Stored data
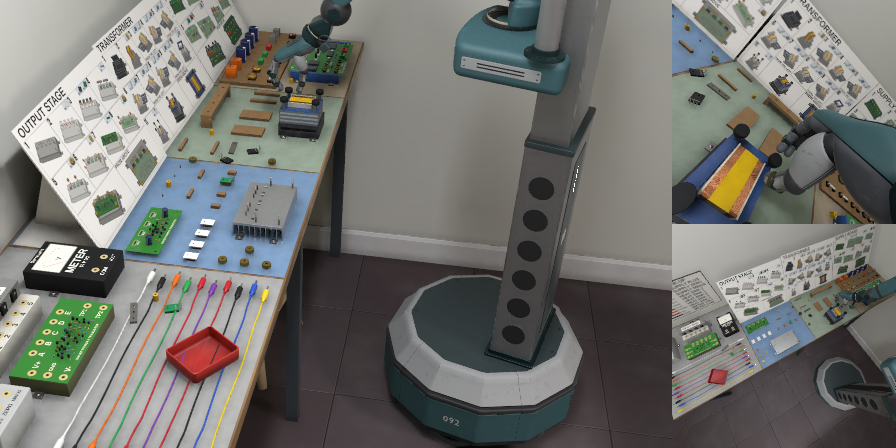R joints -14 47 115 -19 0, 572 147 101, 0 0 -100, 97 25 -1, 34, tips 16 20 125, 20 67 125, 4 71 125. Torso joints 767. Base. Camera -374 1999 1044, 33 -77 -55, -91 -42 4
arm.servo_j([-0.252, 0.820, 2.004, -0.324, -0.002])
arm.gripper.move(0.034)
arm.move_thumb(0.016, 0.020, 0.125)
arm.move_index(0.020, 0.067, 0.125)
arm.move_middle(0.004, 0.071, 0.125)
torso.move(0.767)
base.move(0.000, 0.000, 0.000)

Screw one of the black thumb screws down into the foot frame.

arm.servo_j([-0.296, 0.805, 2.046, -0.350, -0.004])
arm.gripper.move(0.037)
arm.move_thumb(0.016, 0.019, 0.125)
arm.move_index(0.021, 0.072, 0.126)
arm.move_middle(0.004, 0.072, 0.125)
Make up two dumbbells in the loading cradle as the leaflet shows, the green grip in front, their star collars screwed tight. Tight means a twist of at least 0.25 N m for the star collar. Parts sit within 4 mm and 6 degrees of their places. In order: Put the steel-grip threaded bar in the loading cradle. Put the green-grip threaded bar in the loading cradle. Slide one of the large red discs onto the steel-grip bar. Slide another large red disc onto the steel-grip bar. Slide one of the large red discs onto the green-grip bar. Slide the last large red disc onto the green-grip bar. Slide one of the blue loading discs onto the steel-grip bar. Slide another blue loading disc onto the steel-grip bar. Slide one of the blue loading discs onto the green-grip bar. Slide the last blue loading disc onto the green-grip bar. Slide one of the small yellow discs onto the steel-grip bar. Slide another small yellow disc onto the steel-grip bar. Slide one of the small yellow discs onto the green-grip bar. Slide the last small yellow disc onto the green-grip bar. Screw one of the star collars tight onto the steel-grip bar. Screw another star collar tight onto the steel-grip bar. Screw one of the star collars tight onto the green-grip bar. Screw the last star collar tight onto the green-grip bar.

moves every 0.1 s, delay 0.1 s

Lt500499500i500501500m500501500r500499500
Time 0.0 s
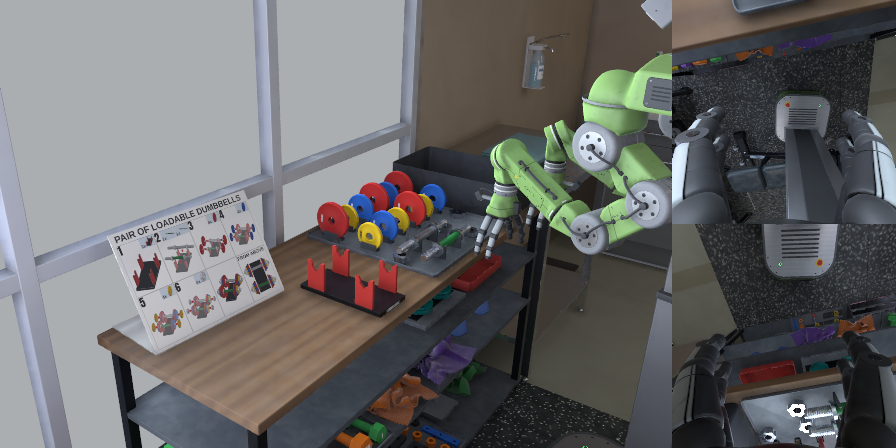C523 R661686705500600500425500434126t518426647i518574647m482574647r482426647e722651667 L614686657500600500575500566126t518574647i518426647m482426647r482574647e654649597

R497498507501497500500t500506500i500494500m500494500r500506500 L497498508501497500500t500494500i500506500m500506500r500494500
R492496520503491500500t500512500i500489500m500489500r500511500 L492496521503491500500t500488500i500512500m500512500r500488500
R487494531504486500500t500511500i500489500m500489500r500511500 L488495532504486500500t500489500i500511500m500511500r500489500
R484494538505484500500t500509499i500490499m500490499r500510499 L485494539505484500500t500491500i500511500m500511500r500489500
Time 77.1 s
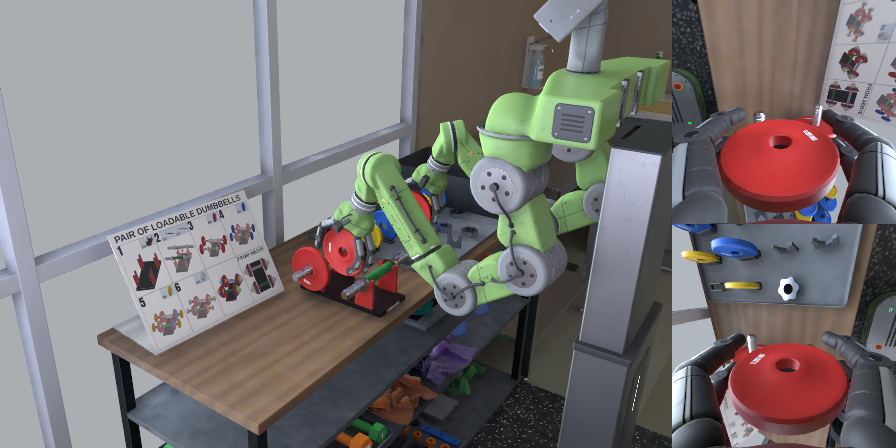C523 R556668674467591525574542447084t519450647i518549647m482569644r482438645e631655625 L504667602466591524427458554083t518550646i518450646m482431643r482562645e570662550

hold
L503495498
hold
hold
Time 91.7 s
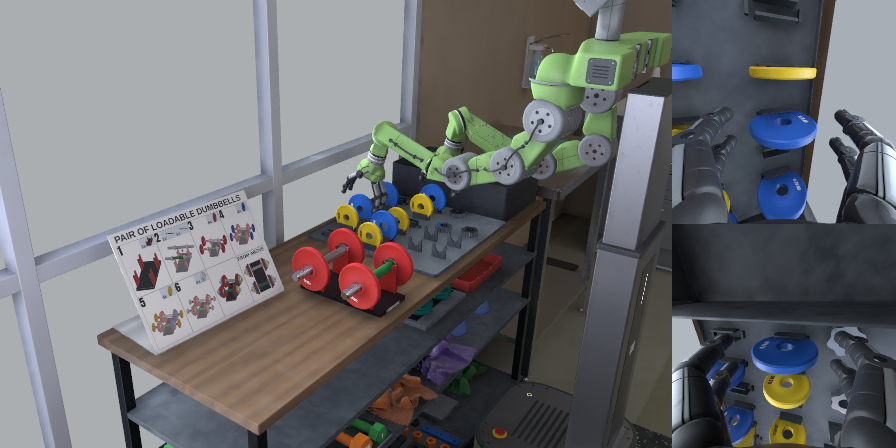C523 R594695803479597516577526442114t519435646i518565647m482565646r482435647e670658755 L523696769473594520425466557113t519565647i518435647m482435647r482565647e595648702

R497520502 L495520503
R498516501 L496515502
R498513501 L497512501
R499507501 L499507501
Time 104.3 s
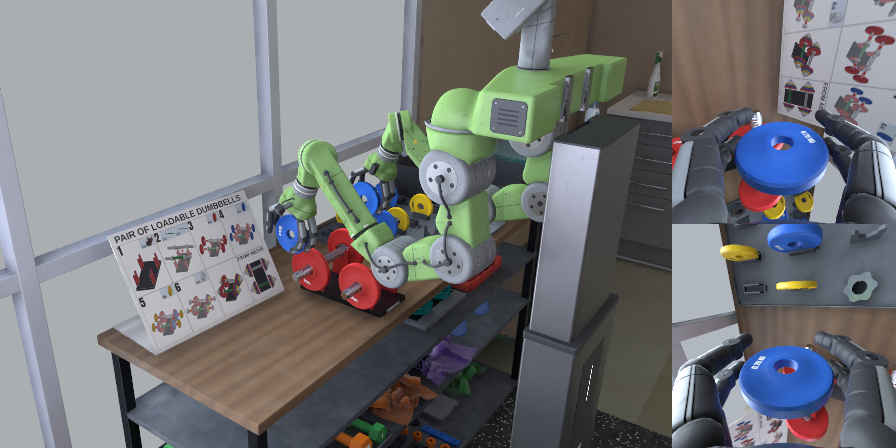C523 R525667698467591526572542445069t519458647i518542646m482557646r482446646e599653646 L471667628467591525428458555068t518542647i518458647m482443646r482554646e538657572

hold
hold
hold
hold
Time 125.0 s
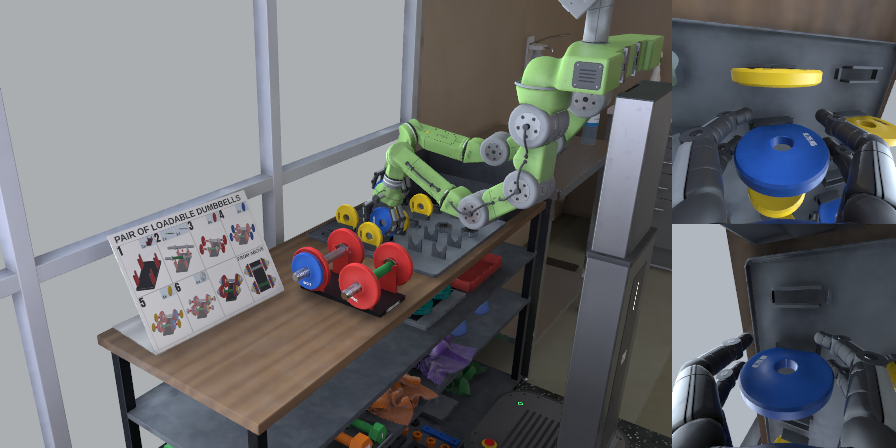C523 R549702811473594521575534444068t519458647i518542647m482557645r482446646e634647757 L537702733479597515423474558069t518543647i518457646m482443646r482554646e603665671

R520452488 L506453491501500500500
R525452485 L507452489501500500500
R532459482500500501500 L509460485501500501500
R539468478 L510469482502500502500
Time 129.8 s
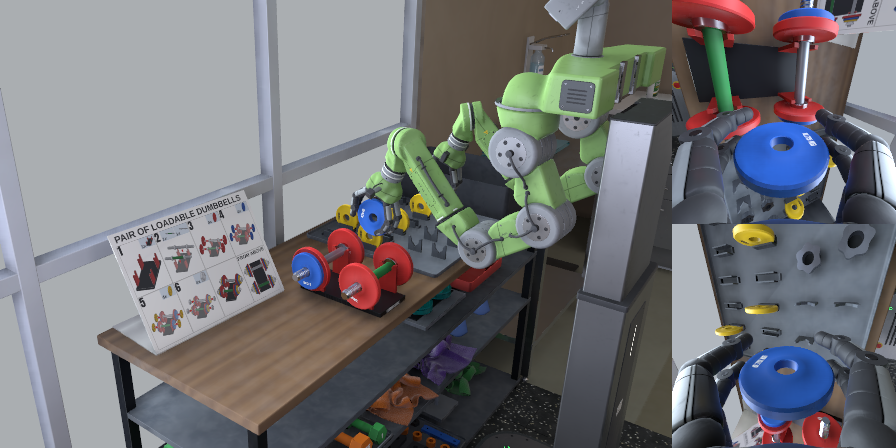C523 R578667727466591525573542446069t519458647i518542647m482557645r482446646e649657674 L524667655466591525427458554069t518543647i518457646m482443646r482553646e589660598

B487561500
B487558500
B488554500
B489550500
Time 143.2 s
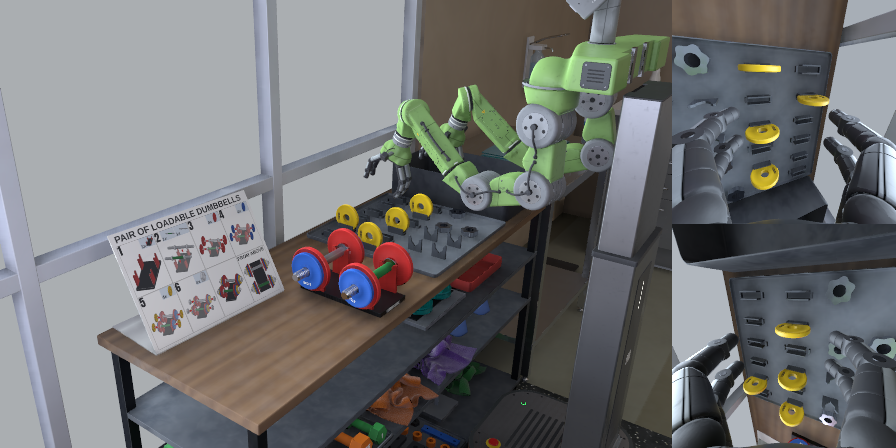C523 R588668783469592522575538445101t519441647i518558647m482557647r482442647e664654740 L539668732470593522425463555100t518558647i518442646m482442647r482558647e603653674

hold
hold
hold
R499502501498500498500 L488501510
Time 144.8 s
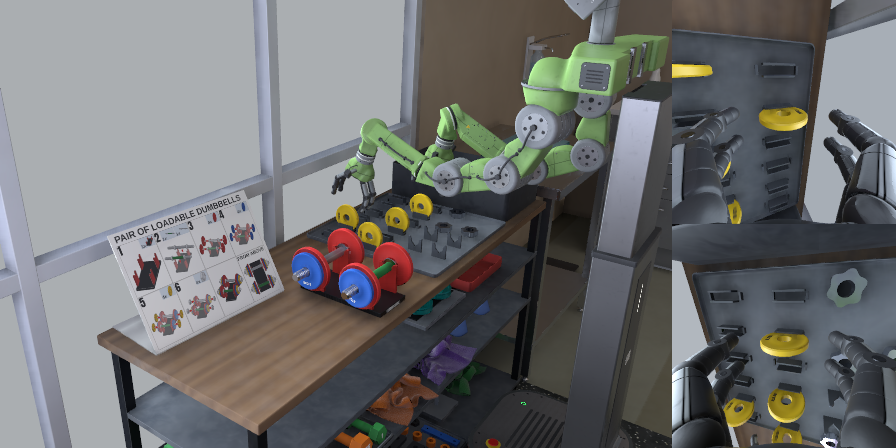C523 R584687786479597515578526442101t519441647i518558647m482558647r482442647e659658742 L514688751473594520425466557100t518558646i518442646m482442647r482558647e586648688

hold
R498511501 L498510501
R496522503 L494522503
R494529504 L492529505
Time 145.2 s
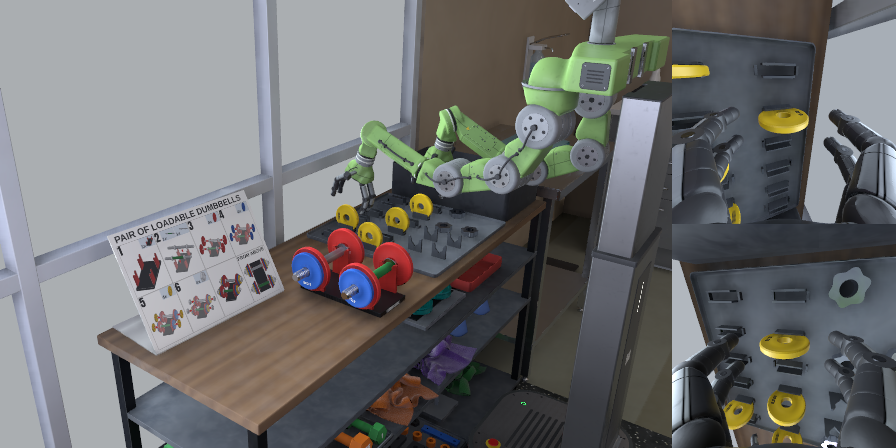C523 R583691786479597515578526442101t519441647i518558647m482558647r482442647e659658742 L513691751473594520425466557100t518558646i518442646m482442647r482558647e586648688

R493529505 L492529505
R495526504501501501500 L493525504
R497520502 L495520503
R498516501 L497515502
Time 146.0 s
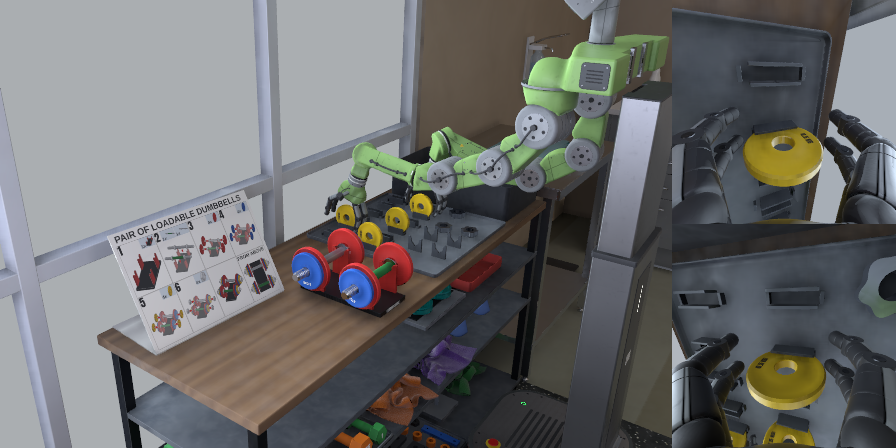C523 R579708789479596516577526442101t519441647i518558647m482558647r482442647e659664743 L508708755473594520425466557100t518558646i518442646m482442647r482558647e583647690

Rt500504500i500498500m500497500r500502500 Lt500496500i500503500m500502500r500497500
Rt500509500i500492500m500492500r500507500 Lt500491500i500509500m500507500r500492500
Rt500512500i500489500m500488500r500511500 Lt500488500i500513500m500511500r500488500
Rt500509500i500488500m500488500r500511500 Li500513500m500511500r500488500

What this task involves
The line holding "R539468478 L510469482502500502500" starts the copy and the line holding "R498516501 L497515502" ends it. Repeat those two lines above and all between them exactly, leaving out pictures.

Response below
R539468478 L510469482502500502500
Time 129.8 s
C523 R578667727466591525573542446069t519458647i518542647m482557645r482446646e649657674 L524667655466591525427458554069t518543647i518457646m482443646r482553646e589660598

B487561500
B487558500
B488554500
B489550500
Time 143.2 s
C523 R588668783469592522575538445101t519441647i518558647m482557647r482442647e664654740 L539668732470593522425463555100t518558647i518442646m482442647r482558647e603653674

hold
hold
hold
R499502501498500498500 L488501510
Time 144.8 s
C523 R584687786479597515578526442101t519441647i518558647m482558647r482442647e659658742 L514688751473594520425466557100t518558646i518442646m482442647r482558647e586648688

hold
R498511501 L498510501
R496522503 L494522503
R494529504 L492529505
Time 145.2 s
C523 R583691786479597515578526442101t519441647i518558647m482558647r482442647e659658742 L513691751473594520425466557100t518558646i518442646m482442647r482558647e586648688

R493529505 L492529505
R495526504501501501500 L493525504
R497520502 L495520503
R498516501 L497515502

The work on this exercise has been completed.